- Born: July 10, 1934 (age 92) New Jersey, U.S.
- Education: University of Michigan, Ann Arbor
- Scientific career
- Fields: Virology
- Workplaces: Washington University in St. Louis

= Sondra Schlesinger =

American virologist (born 1934)

Sondra Schlesinger (born July 10, 1934) is an American virologist and professor emeritus at the Washington University School of Medicine.

==Early life and education==
Schlesinger was born in New Jersey on July 10, 1934. She was an undergraduate at University of Michigan, Ann Arbor, graduating in 1956 with a degree in chemistry; she remained at the same institution for doctoral work and received her Ph.D. in biochemistry in 1960. She then worked as a postdoctoral fellow at the Istituto Superiore di Sanità in Italy and at the Massachusetts Institute of Technology.

==Academic career==
In 1964, Schlesinger joined the faculty of the Department of Microbiology and Immunology (now called the Department of Molecular Microbiology) at the Washington University School of Medicine.

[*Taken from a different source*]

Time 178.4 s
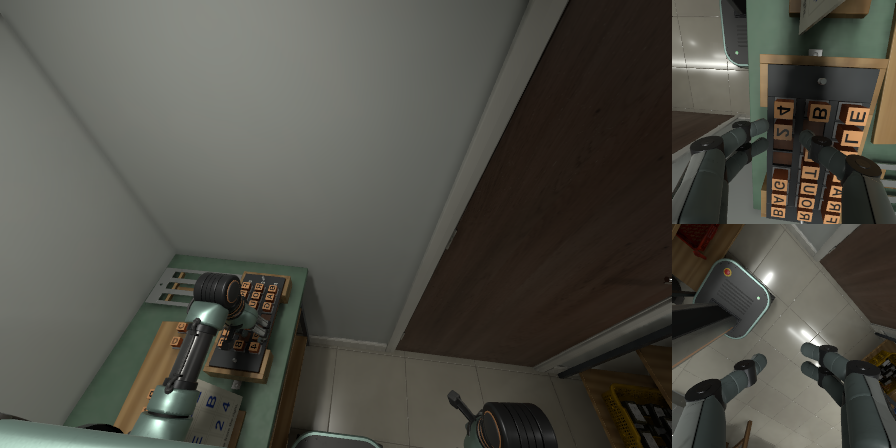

She was the first woman faculty member in the department. She remained at the school for the rest of her career, with sabbaticals and visiting positions at the Imperial Cancer Research Fund Laboratories and at Harvard University. She advanced to full professor in 1977. Schlesinger retired and assumed professor emeritus status in 2001.

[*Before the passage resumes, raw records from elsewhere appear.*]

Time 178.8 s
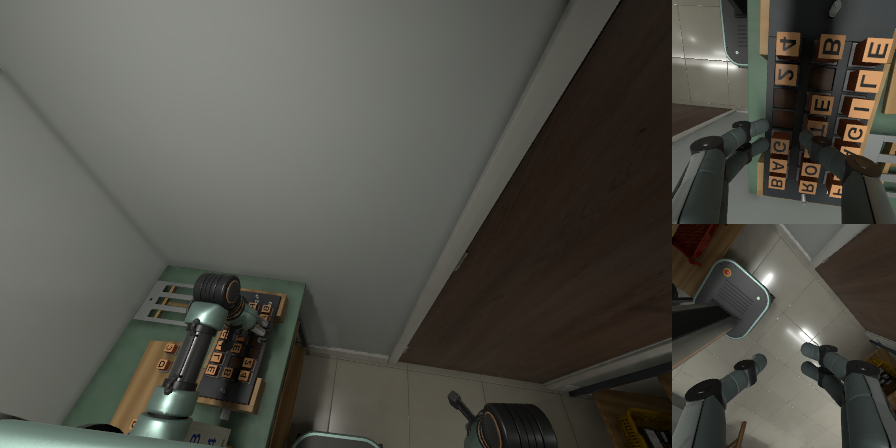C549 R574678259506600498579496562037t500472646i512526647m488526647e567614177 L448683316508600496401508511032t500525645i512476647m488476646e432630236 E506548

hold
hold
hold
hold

Schlesinger's research interests focused on microbial genetics and later on the study of enveloped RNA viruses. With her husband and fellow WashU professor Milton Schlesinger, she co-edited a major reference work on togaviruses and flaviviruses.

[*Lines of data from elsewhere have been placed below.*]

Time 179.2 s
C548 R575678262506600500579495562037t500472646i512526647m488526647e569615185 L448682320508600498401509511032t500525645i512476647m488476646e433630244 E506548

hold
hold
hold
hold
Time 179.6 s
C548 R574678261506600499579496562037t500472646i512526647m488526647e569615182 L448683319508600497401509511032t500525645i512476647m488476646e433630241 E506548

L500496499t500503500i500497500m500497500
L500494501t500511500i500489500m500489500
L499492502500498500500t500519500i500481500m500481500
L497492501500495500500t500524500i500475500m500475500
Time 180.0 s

Schlesinger was elected a fellow of the American Association for the Advancement of Science in 1996 and served in a number of leadership positions for the organization. She was the president of the American Society for Virology from 1992-1993. She has an interest in the history of science and maintains a website with the support of the ASV documenting the history of molecular virology. She has also served as an interviewer and oral historian on the same subjects, publishing long interviews with Herman Eisen and Howard Schachman.